Front page | perl.perl5.porters |
Postings from September 2013
Re: unstable mergesort?
From: John P. Linderman
September 12, 2013 17:39
Re: unstable mergesort?
Message ID: CAC0cEp-80KTu=V2UEz0kz+SagpBUuxdZpeCzfOhoPbbm0CFr9w@mail.gmail.com
On Thu, Sep 12, 2013 at 10:01 AM, Nicholas Clark <email@example.com> wrote:
> On Wed, Sep 11, 2013 at 12:01:39PM -0400, John P. Linderman wrote:
> > This "does the right thing" for all a and b, whether they are equal or
> > not. But it occurs to me that we could "ignore stability" by doing
> > if (stable) sensestab = -1;
> > else sensestab = 0;
> > at the start of the sort, and then replace the "else sense = -1;" above
> > else sense = sensestab;
> > Our comparison logic would then treat a as low to equal b, regardless of
> > which came first. It looks like things will be a little less trivial in
> > the identification of initial runs phase, but probably not too bad.
> > which
> If I understand your description correctly, it would be possible to do this
> within the body of S_mergesortsv() and support functions, so that the same
> source code is used for both the stable and unstable versions?
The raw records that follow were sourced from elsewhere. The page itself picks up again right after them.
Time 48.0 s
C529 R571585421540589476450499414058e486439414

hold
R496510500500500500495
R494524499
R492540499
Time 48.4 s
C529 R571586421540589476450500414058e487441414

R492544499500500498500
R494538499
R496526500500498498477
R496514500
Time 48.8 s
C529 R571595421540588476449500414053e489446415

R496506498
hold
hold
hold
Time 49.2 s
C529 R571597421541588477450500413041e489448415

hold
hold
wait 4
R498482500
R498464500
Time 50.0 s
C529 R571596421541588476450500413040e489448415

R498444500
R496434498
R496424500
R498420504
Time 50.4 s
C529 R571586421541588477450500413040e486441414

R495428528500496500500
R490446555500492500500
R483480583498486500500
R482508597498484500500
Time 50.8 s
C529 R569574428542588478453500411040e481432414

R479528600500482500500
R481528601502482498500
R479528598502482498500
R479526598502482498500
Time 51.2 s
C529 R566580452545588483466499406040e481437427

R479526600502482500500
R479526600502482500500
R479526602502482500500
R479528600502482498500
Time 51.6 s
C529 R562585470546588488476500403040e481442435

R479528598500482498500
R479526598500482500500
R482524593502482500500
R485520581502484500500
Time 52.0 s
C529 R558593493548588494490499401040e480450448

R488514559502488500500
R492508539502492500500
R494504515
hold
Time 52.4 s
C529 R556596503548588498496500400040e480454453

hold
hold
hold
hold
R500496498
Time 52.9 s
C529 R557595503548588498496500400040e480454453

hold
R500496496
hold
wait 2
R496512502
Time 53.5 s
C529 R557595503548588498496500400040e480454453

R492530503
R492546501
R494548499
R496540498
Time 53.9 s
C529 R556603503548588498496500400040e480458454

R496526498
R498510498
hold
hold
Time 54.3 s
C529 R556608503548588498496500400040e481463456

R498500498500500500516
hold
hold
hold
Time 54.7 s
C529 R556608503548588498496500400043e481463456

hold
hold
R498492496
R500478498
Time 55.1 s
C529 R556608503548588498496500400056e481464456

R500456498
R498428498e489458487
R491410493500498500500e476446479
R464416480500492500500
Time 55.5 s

That is, indeed, the hope, based on far too little time giving the code the
consideration it deserves.
> > no stable;
> I think you meant to type no sort "stable";
Right again. -1 on letting that jpl guy anywhere near the internals :-)
> Even if the consensus is in favour of switching the default to
> > (faster) instability, I think we should document what the default is.
> > Currently we have the situation that everyone gets a stable sort
> > (unless they ask for an unstable one) but the default might change out
> > from under you, so if you need stability, you have to ask for it
> > anyway. It would be annoying to replicate that problem in the other
> > direction.
> In the short term, if the incremental cost of stability is small, I don't
> think that it's worth giving up.
> For the bigger picture, we've been defaulting to stability for about a
> decade. In that decade, I'm not aware of anyone coming up with a radically
> faster algorithm that can't guarantee stability, so I don't think it likely
> that anyone will in the next ten years. Plus we can always turn an unstable
> sort stable by using an array of pointers, like we currently do for qsort,
> for a cost that is small.
> So I think we should document sort as being stable by default, and that
> we're not going to change this
has always been a bit wishy-washy about stability
The default algorithm is mergesort, which
will be stable even if you do not explicitly demand it.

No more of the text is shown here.